Taking emergency water, sanitation and hygiene to market

Esther ShaylorHumanitarian, Water, Sanitation and Hygiene (WASH)

Esther Shaylor explains how Oxfam is working with other NGOs to share learning about providing emergency water, sanitation and hygiene using local markets.

In recent years there has been a change in how we deliver humanitarian aid. The humanitarian sector as a whole is moving away from distributing food and other items, and, through research and practice, is working out how to deliver assistance through markets-based programming.

This means helping people to buy essential food and other items locally, it includes giving cash transfers to crisis-affected populations, as well as interventions that directly support the markets, such as grants to traders to recover their market capacity. (Visit the Cash Learning Partnership website for more overall information about the role of markets in humanitarian response).

Giving cash grants or vouchers allows households to decide what their priorities are and purchase goods and services from the local market. This moves us away from deciding what beneficiaries need and giving them what aid agencies think will fit the bill, thereby giving people more choice, as well as a greater sense of dignity and control over their own lives.

How can the markets-based approach be applied to water, sanitation and hygiene (WASH)?

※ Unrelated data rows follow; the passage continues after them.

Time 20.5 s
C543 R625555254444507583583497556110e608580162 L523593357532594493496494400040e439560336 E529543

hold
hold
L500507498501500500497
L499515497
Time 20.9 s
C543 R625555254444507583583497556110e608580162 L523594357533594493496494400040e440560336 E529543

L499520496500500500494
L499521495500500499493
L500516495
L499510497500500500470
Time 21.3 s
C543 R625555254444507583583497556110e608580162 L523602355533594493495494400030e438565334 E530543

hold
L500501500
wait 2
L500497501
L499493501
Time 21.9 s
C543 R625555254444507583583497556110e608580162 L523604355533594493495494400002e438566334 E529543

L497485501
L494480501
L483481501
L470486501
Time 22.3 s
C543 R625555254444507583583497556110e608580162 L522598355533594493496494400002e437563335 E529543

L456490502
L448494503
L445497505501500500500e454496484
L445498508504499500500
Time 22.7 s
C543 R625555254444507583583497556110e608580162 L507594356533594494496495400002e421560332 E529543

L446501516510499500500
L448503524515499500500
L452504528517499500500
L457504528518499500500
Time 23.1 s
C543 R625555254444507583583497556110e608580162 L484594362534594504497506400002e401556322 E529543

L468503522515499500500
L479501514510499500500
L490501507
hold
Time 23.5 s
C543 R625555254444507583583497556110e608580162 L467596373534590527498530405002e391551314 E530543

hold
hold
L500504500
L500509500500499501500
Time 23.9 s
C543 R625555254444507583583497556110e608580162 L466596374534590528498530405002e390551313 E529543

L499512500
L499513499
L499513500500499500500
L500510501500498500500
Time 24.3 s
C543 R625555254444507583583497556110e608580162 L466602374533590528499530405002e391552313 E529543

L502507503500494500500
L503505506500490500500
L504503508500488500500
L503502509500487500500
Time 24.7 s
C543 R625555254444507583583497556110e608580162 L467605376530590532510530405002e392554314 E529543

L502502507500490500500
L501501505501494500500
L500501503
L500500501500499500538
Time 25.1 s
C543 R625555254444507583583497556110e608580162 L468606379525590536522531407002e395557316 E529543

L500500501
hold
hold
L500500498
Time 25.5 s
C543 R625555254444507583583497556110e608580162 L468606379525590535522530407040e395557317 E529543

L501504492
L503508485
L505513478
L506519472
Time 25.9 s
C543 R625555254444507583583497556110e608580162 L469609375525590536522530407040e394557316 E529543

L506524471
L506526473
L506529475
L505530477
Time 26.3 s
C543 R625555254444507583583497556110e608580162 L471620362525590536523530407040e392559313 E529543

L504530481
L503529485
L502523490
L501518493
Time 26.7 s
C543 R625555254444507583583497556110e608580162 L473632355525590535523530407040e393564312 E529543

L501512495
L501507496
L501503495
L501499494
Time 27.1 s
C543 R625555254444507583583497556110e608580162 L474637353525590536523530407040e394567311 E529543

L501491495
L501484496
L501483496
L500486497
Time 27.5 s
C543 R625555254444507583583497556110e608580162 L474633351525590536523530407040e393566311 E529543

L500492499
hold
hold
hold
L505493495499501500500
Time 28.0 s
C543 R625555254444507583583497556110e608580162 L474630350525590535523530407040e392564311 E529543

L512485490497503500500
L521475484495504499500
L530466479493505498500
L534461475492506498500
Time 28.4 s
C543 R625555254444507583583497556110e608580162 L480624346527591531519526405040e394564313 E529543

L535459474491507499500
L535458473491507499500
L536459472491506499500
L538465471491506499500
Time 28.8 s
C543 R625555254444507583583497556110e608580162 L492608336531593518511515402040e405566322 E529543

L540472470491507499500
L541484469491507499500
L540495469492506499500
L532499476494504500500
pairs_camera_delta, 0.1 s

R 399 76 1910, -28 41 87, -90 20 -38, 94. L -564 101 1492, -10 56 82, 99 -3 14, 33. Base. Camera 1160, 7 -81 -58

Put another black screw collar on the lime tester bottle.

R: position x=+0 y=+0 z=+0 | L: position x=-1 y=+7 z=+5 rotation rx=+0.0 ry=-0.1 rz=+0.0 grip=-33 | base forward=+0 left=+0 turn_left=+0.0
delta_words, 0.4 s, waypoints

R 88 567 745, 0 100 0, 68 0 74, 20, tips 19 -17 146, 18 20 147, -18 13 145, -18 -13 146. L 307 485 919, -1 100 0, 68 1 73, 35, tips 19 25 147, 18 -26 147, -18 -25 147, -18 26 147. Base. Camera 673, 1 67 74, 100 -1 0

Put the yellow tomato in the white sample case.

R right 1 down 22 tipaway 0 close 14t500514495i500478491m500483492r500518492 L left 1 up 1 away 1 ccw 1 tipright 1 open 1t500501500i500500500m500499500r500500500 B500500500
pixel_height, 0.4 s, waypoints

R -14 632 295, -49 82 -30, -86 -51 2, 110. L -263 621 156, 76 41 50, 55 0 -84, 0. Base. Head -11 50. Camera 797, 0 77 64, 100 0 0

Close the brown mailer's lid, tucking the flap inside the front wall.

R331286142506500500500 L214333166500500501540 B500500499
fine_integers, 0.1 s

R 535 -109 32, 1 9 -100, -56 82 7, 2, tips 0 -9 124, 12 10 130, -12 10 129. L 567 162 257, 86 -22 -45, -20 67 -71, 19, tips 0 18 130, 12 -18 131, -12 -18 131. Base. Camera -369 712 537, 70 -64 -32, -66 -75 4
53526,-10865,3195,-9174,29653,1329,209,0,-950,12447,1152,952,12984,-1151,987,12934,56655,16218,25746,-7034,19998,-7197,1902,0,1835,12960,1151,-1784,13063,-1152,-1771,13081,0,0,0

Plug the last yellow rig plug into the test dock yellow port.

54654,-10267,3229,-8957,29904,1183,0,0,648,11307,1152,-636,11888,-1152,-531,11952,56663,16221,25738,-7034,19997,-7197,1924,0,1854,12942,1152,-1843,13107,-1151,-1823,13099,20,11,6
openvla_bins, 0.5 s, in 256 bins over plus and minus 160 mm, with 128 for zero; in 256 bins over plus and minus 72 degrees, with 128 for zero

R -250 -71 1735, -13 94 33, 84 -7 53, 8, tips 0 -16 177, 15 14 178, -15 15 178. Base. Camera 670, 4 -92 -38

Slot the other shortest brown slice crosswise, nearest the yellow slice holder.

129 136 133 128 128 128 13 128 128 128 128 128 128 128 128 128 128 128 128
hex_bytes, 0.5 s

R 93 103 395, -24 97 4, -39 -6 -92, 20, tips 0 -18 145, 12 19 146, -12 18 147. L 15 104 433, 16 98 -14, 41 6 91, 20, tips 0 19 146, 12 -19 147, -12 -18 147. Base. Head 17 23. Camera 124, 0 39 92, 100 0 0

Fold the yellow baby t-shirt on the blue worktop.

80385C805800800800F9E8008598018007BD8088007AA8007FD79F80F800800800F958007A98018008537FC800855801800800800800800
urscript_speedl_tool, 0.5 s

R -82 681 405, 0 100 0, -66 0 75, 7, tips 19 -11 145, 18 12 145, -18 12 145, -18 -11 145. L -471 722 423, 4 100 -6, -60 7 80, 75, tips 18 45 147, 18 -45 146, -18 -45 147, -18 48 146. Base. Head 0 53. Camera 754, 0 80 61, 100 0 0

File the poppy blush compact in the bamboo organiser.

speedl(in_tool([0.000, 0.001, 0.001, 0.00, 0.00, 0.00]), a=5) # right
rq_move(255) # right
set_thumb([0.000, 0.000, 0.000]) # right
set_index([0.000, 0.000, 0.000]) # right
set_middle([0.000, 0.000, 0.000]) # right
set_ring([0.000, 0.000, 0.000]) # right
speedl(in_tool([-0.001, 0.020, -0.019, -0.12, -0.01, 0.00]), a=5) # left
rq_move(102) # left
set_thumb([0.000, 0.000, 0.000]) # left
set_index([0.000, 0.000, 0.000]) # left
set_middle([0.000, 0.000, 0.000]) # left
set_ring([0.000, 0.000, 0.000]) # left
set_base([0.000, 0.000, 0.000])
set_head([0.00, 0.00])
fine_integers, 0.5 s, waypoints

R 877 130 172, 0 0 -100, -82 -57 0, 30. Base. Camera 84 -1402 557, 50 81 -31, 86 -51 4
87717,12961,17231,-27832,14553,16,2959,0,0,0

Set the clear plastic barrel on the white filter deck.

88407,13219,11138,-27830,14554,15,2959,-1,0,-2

It is obvious to me if someone is hungry and I give them cash they will buy food, but if they are in the middle of a cholera outbreak will they prioritise having their toilet pit emptied to remove the sludge that will make them sick? Will they buy chemicals that ensure their water is clean?

The WASH cluster, who lead on coordination of WASH activities in major emergencies recognise the potential of using cash and markets programming to give assistance in emergencies. A working group is looking into how we can use this dignified approach while ensuring that WASH needs are prioritised. Last month the working group met to share experiences and discuss how we can guide WASH actors to feel confident in using markets-based approaches.

With the right support and information households are taking improving WASH into their own hands.
It’s an exciting environment to be in, our livelihoods focused colleagues have been doing this for years and WASH has been teetering on the edge of the party. Oxfam, Save the Children and UNHCR are some of those working to share experiences on how they have found this new way of working. With the right support and information households are taking improving WASH into their own hands.

For example, in Zimbabwe Oxfam has increased the use of water treatment chemicals to prevent cholera through market deals like buy one, get one free. Save the Children have found that giving households vouchers to buy hygiene items women can purchase nappies and sanitary pads and not have to sacrifice cash on daily essentials.

Next steps

So what next? There are challenges, to get this approach mainstreamed we need to enable our own WASH teams to feel comfortable with talking about markets as well as pipes, and to feel able to walk into the market place and understand the supply issues as well as drumming up demand for key WASH commodities. As with all emergencies there are time pressures to get assistance to those in need and markets-based programming can be time consuming to set up, but there are several rapid assessment tools that we can use if we have laid the ground work and prepared our teams in advance.

It’s too early to say conclusively what the guidance for WASH is when utilising a markets-based approach but in the next year we will see the results from the work being done by UNHCR and Save the Children. Oxfam has released its monitoring and evaluation guidance for markets-based programmes that is designed for the sector to use to understand better what works and what doesn’t, and to help with sharing the outcomes of different programmes. Oxfam will also be sharing the results from their OFDA supported project that looked at markets-based programming in Zimbabwe, Indonesia, Haiti, South Sudan and Bangladesh, all countries with regular shocks and emergencies. We know that we can provide for peoples’ water, sanitation and hygiene needs by working through markets. Ultimately the findings from current projects will help pave the way to providing a better service for crisis-affected populations.